RETABLO MAYOR DE LA IGLESIA PARROQUIAL DE LA ASUNCIÓN DE NUESTRA SEÑORA DE BEDMAR. JAÉN

Retablo Mayor Iglesia de la Asunción de Bedmar

Un retablo es una obra que compone la decoración de un altar, puede traducirse como "detrás de la mesa", es decir, situado en la parte de atrás del altar.

Los primeros retablos podían transportarse, eran sencillas estructuras móviles.Encontramos ejemplos de retablos fijos en la parte posterior del altar desde finales del siglo XII. Será en el siglo XIV, cuando se eleven a gran altura y se consolide la imagen del retablo fijo.

Manuel López escultor
El nuevo retablo ha sido donado por Dña.Tomasa Rodriguez García, en memoria de sus padres Y PARA LA MAYOR GLORIA DE DIOS.
Al mismo tiempo se valora el apoyo de D.Bartolomé Martínez Vidal, sacerdote de la diócesis de Jaén. Junto a él D.Rogelio de Jesús Garrido Checa, párroco de Bedmar. Ambos con voluntad firme y su dedicación sin descanso hicieron posible este proyecto.
El retablo original de la iglesia parroquial de Bedmar fue destruido en el año 1936. No se conserva ninguna imagen del mismo. El nuevo retablo es distinto del desaparecido.El nuevo retablo de Bedmar es sin lugar a dudas una obra de arte, única y singular.Se ha optado por un estilo gótico para completar con él, el inmueble de trazas góticas de la iglesia parroquial de la Asunción de Nuestra Señora de la Asunción.
Forma una simbiosis con el presbiterio: tratándose de una obra nueva, encaja en la nervadura gótica del mismo y en el conjunto del sobrio y armónico templo parroquial.
Manuel López escultor
Iglesia parroquial de Bedmar

El material utilizado es la madera de cedro. Se trata de una obra multidisciplinar. En ella han trabajado escultor, tallistas, ebanistas, pintores, entalladores, estofadores y doradores.

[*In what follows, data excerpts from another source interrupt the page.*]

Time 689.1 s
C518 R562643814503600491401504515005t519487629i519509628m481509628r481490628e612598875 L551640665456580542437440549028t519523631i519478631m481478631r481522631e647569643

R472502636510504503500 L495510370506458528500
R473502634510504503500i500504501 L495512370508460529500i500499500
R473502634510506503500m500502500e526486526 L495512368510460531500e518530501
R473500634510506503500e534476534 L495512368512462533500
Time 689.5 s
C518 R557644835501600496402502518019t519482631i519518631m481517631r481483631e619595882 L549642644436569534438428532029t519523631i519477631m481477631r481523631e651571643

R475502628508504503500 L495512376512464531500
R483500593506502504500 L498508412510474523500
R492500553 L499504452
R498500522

La disposición del retablo gótico de la Iglesia Parroquial de Bedmar forma un gran "cuadro" a la forma de inmenso tríptico dividido por las columnas que culminan con agujas. Se sustenta sobre un basamento a modo de zócalo o banco recubierto de piedra de Porcuna.

El conjunto completo se divide en tres calles verticales y en varios cuerpos horinzontales. Conjuga, con extraordinaria armonía, la madera de cedro en su color natural, el oro, la plata y una rica policromía de los relieves y esculturas. En la espina o ático sobresale, bajo el arco apuntado en piedra de la pared, una Cruz gótica adornada con los signos de la Pasión: clavos, corona y cartela.

Catequesis.

Con el nuevo retablo se ha pretendido, no sólo dar un mensaje artístico, sino sobre todo  una catequesis.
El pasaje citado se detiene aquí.